Query typeDescriptionSupported backends
bm25BM25 full-text searchOceanBase Database, seekdb
denseDense vector retrievalOceanBase Database, seekdb
hybrid_dense_bm25Hybrid retrieval (dense + BM25)OceanBase Database, seekdb

Metrics

  • Recall@10: Recall within the top 10 results.
  • NDCG@10: Normalized Discounted Cumulative Gain at 10.
  • Average query time: Average latency per query.

Environment setup

Before running the benchmark, make sure your environment meets the following requirements:

  • Python 3.11 or later
  • JDK 11 or later (required by pyserini)
  • seekdb in client/server mode. For deployment instructions, see Deploy seekdb using yum install.

For the deployed seekdb instance, place the log disk, clog disk, and data disk on three separate disks. Use performance level PL1. When starting seekdb, set the following parameters in /etc/oceanbase/seekdb.cnf:

port=2881
base-dir=/data/1/seekdb
data-dir=/data/2/seekdb
redo-dir=/data/3/seekdb

Test plan

  • The benchmark uses two machines:
    • One machine runs MLDR.
    • The other machine runs seekdb (4C8G, PL1, with log/clog/data on three separate disks).
  • Dataset size: 200,000 records.
  • MLDR is used to evaluate seekdb retrieval quality (Recall/NDCG) and performance (latency).

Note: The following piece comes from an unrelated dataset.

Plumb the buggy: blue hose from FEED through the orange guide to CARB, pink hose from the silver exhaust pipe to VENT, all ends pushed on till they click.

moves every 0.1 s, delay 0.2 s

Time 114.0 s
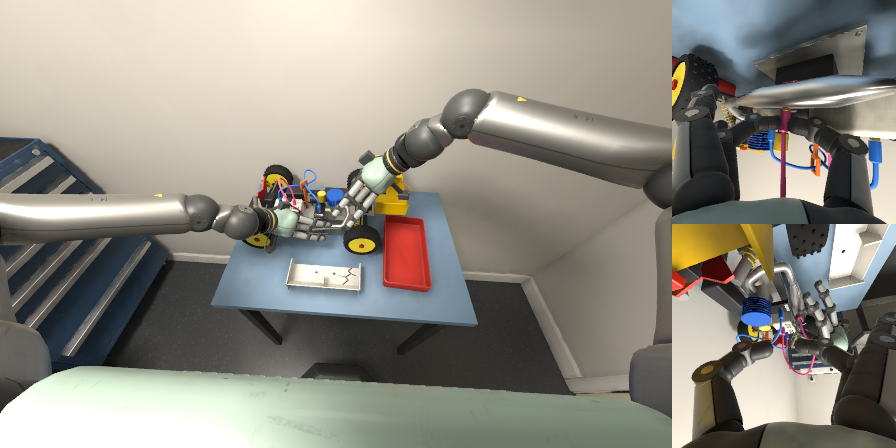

Run an MLDR benchmark (manual)

Step 1: Get the seekdb connection string

mysql -hxx.xx.xx.xx -P2881 -uroot -p**** -A

Step 2: Install Java

sudo dnf install java-11-openjdk-devel -y
export JAVA_HOME=/usr/lib/jvm/java-11-openjdk
export JVM_PATH=$JAVA_HOME/lib/server/libjvm.so

Step 3: Create a Python virtual environment

  1. Install Miniconda:

    mkdir -p ~/miniconda3
    wget https://repo.anaconda.com/miniconda/Miniconda3-latest-Linux-x86_64.sh -O ~/miniconda3/miniconda.sh
    bash ~/miniconda3/miniconda.sh -b -u -p ~/miniconda3
    rm ~/miniconda3/miniconda.sh
  2. Reopen your terminal and initialize Conda:

    source ~/miniconda3/bin/activate
    conda init --all
  3. Create and activate a dedicated environment for MLDR:

    conda create -n test python=3.11
    conda activate test

Step 4: Download MLDR

git clone https://github.com/oceanbase/ob-mldr-test
cd ob-mldr-test

Step 5: Install Python dependencies

  1. Upgrade pip:

    pip install --upgrade pip
  2. Install dependencies:

    pip install -r requirements.txt

Step 6: Configure database connection

  1. Copy the example config:

    cp config.yaml.example config.yaml
  2. Edit config.yaml and replace the database settings with your own:

    vim config.yaml

    Key fields to update:

    oceanbase.host: database host
    oceanbase.port: database port
    oceanbase.user: database username
    oceanbase.password: database password
    oceanbase.database: database name
    embedding.vector_download_url: URL to download vector files (required for vector retrieval)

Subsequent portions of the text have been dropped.